Confrontos de cunho sectário entre combatentes drusos e grupos armados vinculados ao novo governo sunita sírio, no poder desde dezembro do ano passado, deixaram mais de 100 mortos nesta semana nos arredores de Damasco, de acordo com a ONG Observatório Sírio dos Direitos Humanos. A violência armada teria começado após a transmissão de uma mensagem de áudio atribuída a um druso, que foi considerada uma blasfemia contra o profeta Maomé por extremistas sunitas. A agência AFP não conseguiu verificar a autenticidade dessa mensagem.
Quem são os drusos?
A minoria drusa pratica uma doutrina eclética, dissidente do islamismo xiita mesclada com influências do esoterismo. Os drusos vivem principalmente na Síria, onde formam uma comunidade de cerca de 700 mil pessoas, no Líbano e em Israel. Durante a guerra civil síria, eles permaneceram afastados da oposição ao ex-ditador Bashar Al Assad. Por essa razão, foram considerados hereges pelos muçulmanos sunitas que compõem grupos armados ligados ao novo governo sírio.
Na quinta-feira (1º), o líder religioso druso mais influente da Síria, xeque Hikmat al Hajri, denunciou uma "campanha genocida injustificada" contra "civis" e exigiu "uma intervenção imediata de forças internacionais", diante dos confrontos sangrentos.
"Não confiamos mais em uma entidade que pretende ser um governo (...) Um governo não mata seu povo usando suas próprias milícias extremistas para depois, após os massacres, dizer que a culpa é de elementos descontrolados", declarou o líder religioso. "Um governo protege seu povo", enfatizou.

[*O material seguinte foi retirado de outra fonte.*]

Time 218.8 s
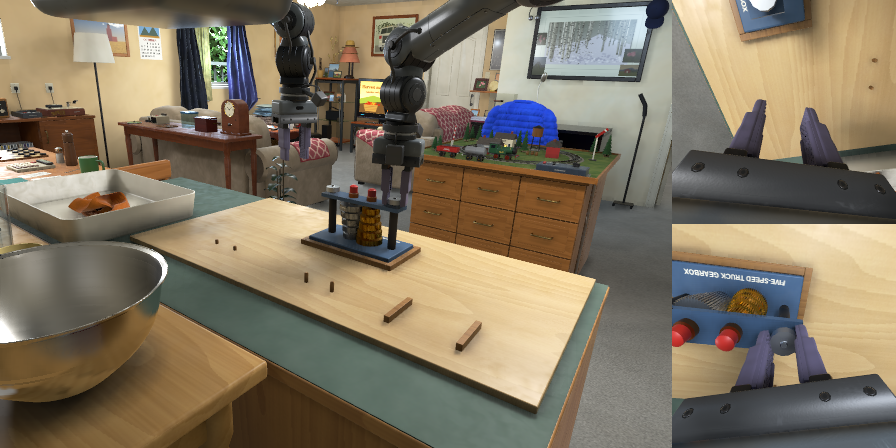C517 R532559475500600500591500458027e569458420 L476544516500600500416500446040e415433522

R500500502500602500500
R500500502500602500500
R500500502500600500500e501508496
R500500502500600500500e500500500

O primeiro-ministro israelense, Benjamin Netanyahu, e seu ministro da Defesa, Israel Katz, disseram, por sua vez, que não "permitirão que forças (sírias) sejam enviadas ao sul de Damasco ou ameacem a comunidade drusa de forma alguma". Estima-se que 150 mil drusos tenham cidadania israelense e vivam em Israel. Eles servem regularmente no Exército e são vistos como ferozes defensores do Estado de Israel.
Minoria dividida
Desde terça-feira (29), as autoridades sírias reafirmaram seu "firme compromisso em proteger todas as comunidades que compõem a população síria, incluindo os drusos". O governo responsabilizou "elementos fora de seu controle" para justificar os confrontos letais.
Durante a semana, em uma reunião ocorrida na província de Sueida, líderes drusos, que beneficiam da proteção de Israel, e representantes do governo sírio reafirmaram sua rejeição a "qualquer divisão" do país.

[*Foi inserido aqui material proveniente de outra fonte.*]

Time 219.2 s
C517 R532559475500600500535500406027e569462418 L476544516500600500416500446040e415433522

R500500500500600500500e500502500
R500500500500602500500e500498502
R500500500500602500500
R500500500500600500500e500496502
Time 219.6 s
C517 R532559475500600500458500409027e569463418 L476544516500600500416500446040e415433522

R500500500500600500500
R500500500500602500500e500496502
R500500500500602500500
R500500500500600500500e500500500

Onda de violência enfraquece projeto presidencial
Esses confrontos enfraquecem a autoridade do jovem presidente sírio, Ahmed Al Sharaa, por desafiar o processo de transição baseado na aposta política de integração das diferentes comunidades sírias, às quais foi prometida uma autonomia significativa.
Desde a queda de Assad, o novo dirigente sírio enfrenta tanto dificuldades para impor sua autoridade sobre certas facções do Exército, como problemas de desorganização das forças de segurança, criadas às pressas, em um contexto caótico.
A Síria tem hoje um número expressivo de brigadas rebeldes e organizações de segurança locais. Muitos desses grupos foram integrados ao Exército ou à polícia, mas se mostram difíceis de administrar. A própria minoria drusa está dividida entre aqueles que querem participar da transição política e aqueles que apoiam uma retirada da comunidade sob a proteção de Israel.
Israel tem desempenhado um papel central no atual caos na Síria, com repetidas incursões de seu exército nas Colinas de Golã e centenas de bombardeios no país nos últimos cinco meses. O governo israelense quer eliminar todas as ameaças restantes em um país que serviu de ponte entre o Irã e o Hezbollah libanês. Segundo especialistas na região, está claro que o primeiro-ministro Benjamin Netanyahu não quer permitir que um ex-líder jihadista governe a Síria vizinha.